The Cuban Missile Crisis of 1962
The Cuban Missile Crisis was a threat of nuclear war from the Soviet Union. The Soviet Union made this threat by placing nuclear missiles aimed at the U.S. in Cuba, which is only 90 miles from the U.S.'s tropical southeastern extremity, Florida.
     It started in April, when Premier Nikita Krushchev of the Soviet Union decided to place nuclear missiles aimed at Florida in Cuba. Fidel Castro, the ruler of Cuba, accepted this because he was worried that the U.S. would attack Cuba. When the Soviet Union had missiles pointing at the U.S., the U.S. was unlikely to attack Cuba.
     On October 19, the U.S. found out that there were Soviet nuclear missiles in Cuba. President Kennedy of the U.S. was informed of this, and the U.S. government got all worked up, and for good reason. This was the closest the world had ever come to nuclear war.

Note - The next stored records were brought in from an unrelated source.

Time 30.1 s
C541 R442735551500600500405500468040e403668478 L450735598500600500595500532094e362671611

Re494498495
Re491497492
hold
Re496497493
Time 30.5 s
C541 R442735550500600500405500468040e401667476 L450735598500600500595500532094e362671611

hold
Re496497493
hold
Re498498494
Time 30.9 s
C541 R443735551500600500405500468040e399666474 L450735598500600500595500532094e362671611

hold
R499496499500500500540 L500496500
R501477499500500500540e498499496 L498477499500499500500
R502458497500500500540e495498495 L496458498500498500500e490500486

At any minute, Florida could blow up.
     The U.S. and the Soviet Union bargained with each other, and an agreement was finally made. It was that, as long as the U.S. would promise not to attack Cuba, the missiles would be removed. This was agreed upon by both sides, but some more bargaining followed. By October 29, the crisis was all over. Agreements had been made, but it had been a close call. 1962's Cuban Missile Crisis was the closest the world has ever come to nuclear war.

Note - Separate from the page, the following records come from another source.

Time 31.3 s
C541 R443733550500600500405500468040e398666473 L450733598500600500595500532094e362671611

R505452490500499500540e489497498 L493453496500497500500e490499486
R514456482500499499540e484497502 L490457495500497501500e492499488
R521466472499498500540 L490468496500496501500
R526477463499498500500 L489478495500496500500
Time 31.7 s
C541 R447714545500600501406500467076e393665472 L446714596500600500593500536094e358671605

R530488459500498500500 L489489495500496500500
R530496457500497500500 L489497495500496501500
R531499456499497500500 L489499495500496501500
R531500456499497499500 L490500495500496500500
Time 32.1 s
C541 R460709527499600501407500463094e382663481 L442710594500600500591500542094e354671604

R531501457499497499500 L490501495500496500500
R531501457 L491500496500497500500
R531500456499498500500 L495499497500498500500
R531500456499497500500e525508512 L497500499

Although the majority of Cubans were originally Catholic (after Europeans arrived), Communism has highly suppressed religion in Cuba, so the island is now considered to have no main religion. Probably about twenty-five to thirty per cent of Cubans are currently Catholic. Another twenty per cent or so are protestant Christian.
     There are other religions besides these two forms of Christianity, as well. Most prominent are the African spirit-worship religions brought to Cuba by African slaves in the 1700's. The people of these religions have their own religious festivals which feature African music.
     Another large percentage of Cubans do not say that the believe any religion at all.